Topical JAK Inhibitors for Vitiligo
Tofacitinib cream 2%, a selective JAK3 inhibitor, has shown therapeutic potential for treatment of vitiligo. One of the earliest pilot studies on topical tofacitinib examined the efficacy of tofacitinib cream 2% applied twice daily combined with narrowband UVB therapy 3 times weekly for facial vitiligo. The investigators reported repigmentation of the skin in all 11 patients (which included 4 Asian patients and 1 Hispanic patient), with a mean improvement of 70% in F-VASI score (range, 50%-87%).10 In a nonrandomized cohort study of 16 patients later that year, twice-daily application of tofacitinib cream 2% on facial and nonfacial vitiligo lesions resulted in partial repigmentation in 81.3% of patients: 4 (25%) achieved greater than 90% improvement, 5 (31.3%) achieved improvement of 25% to 75%, and 4 (25%) achieved 5% to 15% improvement.11 The researchers also found that tofacitinib cream 2% was significantly more effective in facial than nonfacial lesions (P=.02).

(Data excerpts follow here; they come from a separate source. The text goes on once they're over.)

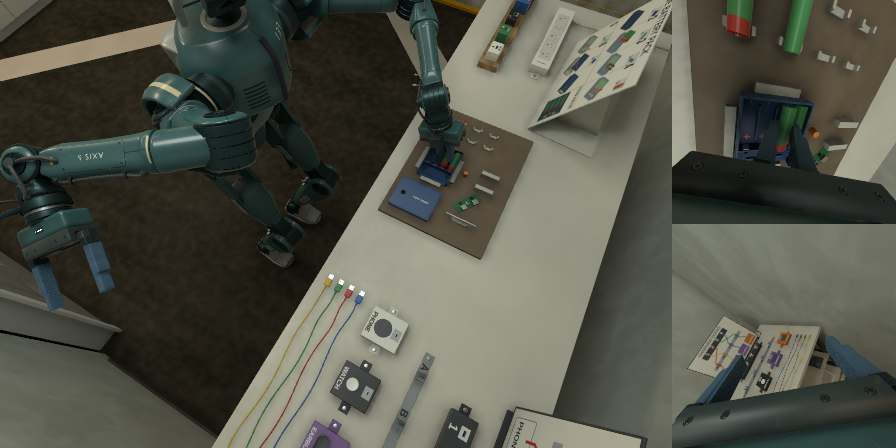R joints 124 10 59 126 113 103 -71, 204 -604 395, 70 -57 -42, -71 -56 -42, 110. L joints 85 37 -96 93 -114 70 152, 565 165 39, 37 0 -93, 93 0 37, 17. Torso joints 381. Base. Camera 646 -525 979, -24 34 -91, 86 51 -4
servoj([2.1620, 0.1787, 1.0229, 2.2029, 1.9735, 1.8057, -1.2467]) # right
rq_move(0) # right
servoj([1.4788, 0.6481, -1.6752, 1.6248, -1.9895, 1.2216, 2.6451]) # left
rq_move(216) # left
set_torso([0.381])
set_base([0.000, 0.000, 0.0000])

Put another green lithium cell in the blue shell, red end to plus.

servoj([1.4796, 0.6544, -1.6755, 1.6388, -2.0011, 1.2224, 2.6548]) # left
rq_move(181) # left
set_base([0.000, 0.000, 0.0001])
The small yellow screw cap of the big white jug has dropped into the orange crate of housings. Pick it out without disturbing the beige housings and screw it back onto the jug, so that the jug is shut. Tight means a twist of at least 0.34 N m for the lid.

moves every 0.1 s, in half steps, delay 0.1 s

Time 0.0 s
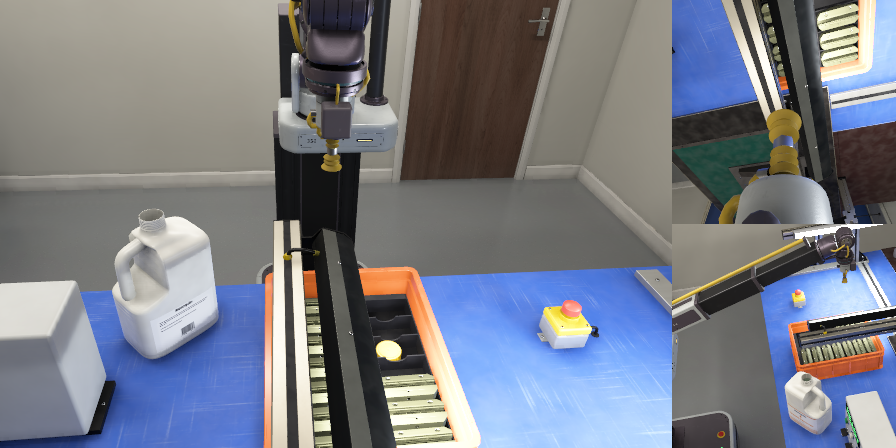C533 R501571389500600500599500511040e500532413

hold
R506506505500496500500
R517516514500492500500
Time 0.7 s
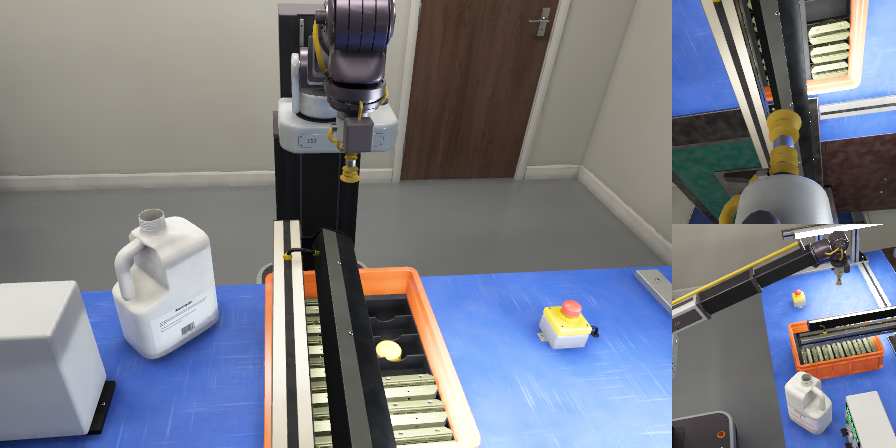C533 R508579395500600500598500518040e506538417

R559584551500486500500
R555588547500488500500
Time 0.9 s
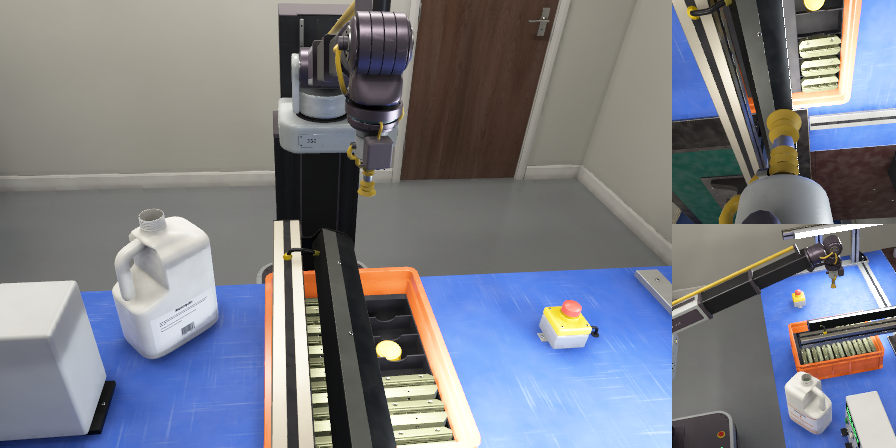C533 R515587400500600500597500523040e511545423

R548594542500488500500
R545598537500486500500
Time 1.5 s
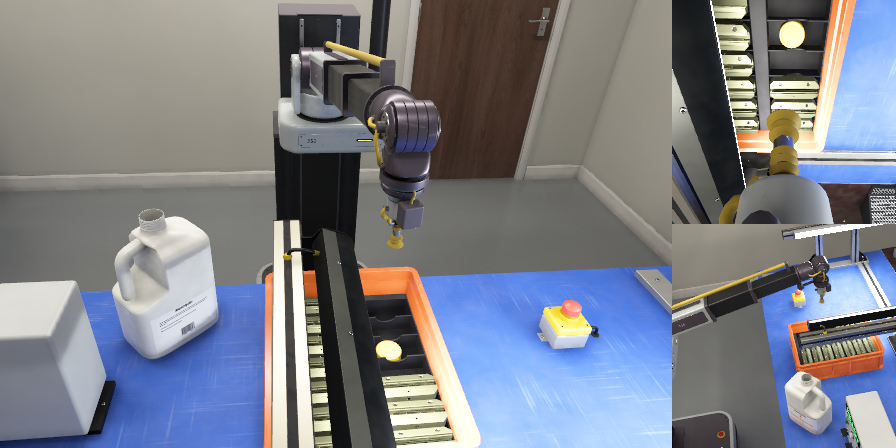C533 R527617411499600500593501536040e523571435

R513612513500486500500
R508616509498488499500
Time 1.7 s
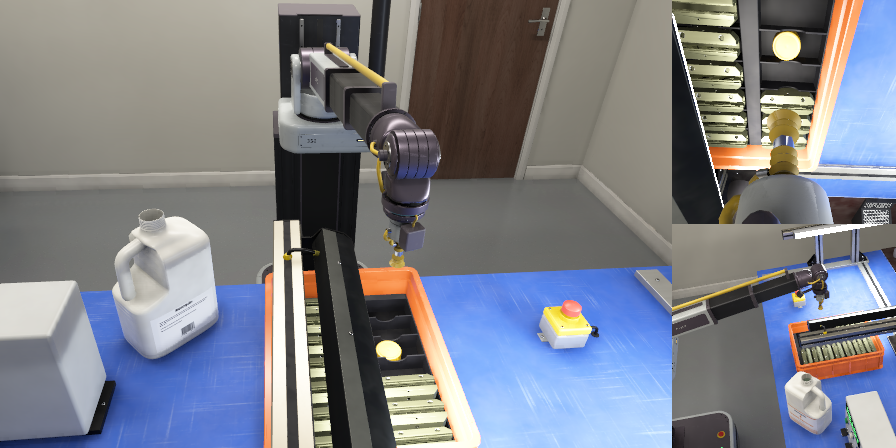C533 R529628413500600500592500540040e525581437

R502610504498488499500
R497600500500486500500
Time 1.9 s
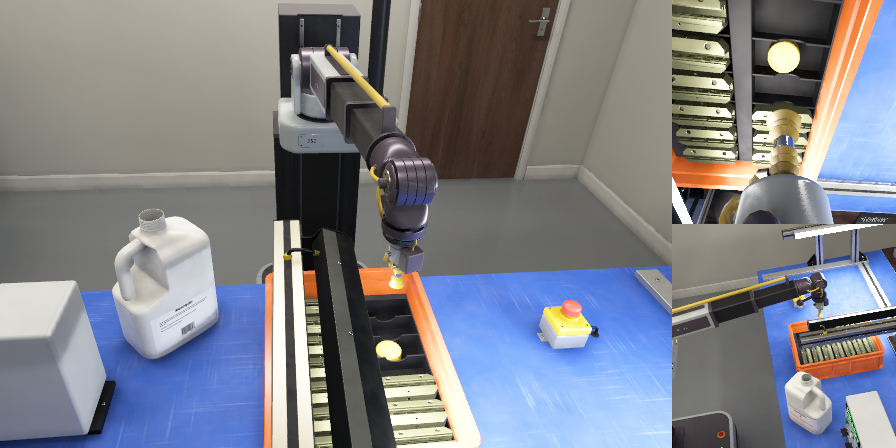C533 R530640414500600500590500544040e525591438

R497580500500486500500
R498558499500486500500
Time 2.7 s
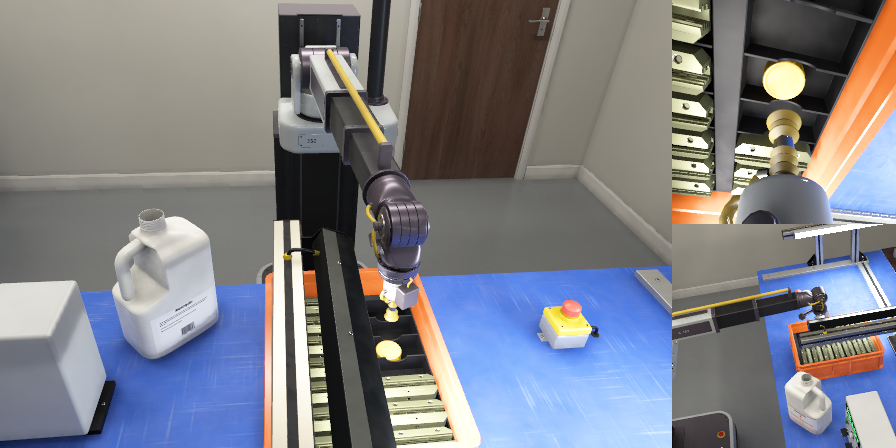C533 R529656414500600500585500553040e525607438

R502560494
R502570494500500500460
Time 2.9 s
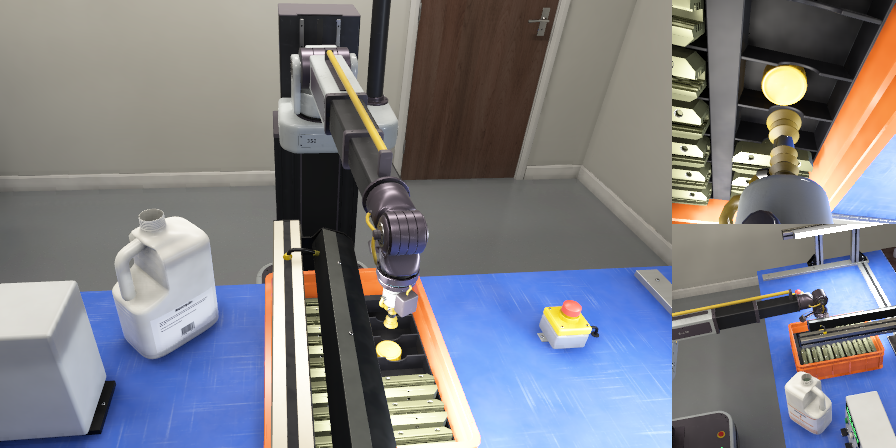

While tofacitinib has shown promise in early studies, recent advancements have led to US Food and Drug Administration approval of ruxolitinib cream 1.5%, another topical JAK inhibitor that has undergone robust clinical testing for vitiligo.12-14 Ruxolitinib, a JAK1, JAK2, and JAK3 inhibitor, is the first and only US Food and Drug Administration–approved topical JAK inhibitor for vitiligo.14,15 Two phase 3, double-blind, vehicle-controlled trials of identical design conducted across 101 centers in North America and Europe (TRuE-V1 and TRuE-V2) assessed the efficacy of ruxolitinib cream 1.5% in 674 patients aged 12 years and older with nonsegmental vitiligo covering 10% or lower total BSA.13 In both trials, twice-daily application of topical ruxolitinib resulted in greater facial repigmentation and improvement in F-VASI75 score (ie, a reduction of at least 75% from baseline) at 24 weeks in 29.9% (66/221) and 30.1% (69/222) of patients in TRuE-V1 and TRuE-V2, respectively. Continued application through 52 weeks resulted in F-VASI75 response in 52.6% (91/173) and 48.0% (85/177) of patients in TRuE-V1 and TRuE-V2, respectively. The most frequently reported adverse events were acne (6.3% [14/221] and 6.6% [15/228]), nasopharyngitis (5.4% [12/221] and 6.1% [14/228]), and pruritus (5.4% [12/221] and 5.3% [12/228]). These findings align with prior subgroup analyses of an earlier phase 2 double- blind RCT of ruxolitinib cream 1.5% that indicated similar improvement in vitiligo among patients with differing skin tones.17
There are no additional large-scale RCTs examining topical JAK inhibitors with intentional subanalysis of diverse skin tones.16,17,18 Studies examining topical JAK inhibitors have expanded to be more inclusive, providing hope for the future of topical vitiligo therapeutics for all patients.
Final Thoughts
It is imperative to increase racial/ethnic and skin type diversity in research on JAK inhibitors for vitiligo. While the studies mentioned here are inclusive of an array of races and skin tones, it is crucial that future research continue to expand the number of diverse participants, especially given the increased psychosocial burdens of vitiligo in patients with darker skin types.4 Intentional subgroup analyses across skin tones are vital to characterize and unmask potential differences between lighter and darker skin types. This point was exemplified by a 2024 RCT that investigated ritlecitinib efficacy with biomarker analysis across skin types.19 For patients receiving ritlecitinib 50 mg, IL-9 and IL-22 expression were decreased in darker vs lighter skin tones (P<.05). This intentional and inclusive analysis revealed a potential immunologic mechanism for why darker skin tones respond to JAK inhibitor therapy earlier than lighter skin tones.19
In the expanding landscape of oral and topical JAK inhibitors for vitiligo, continued efforts to assess these therapies across a range of skin tones and racial/ ethnic groups are critical. The efficacy of JAK inhibitors in other populations, including pediatric patients and patients with refractory segmental disease, have been reported.20,21 As larger studies are developed based on the success of individual cases, researchers should investigate the efficacy of JAK inhibitors for various vitiligo subtypes (eg, segmental, nonsegmental) and recalcitrant disease and conduct direct comparisons with traditional treatments across diverse skin tones and racial/ethnic subgroup analyses to ensure broad therapeutic applicability.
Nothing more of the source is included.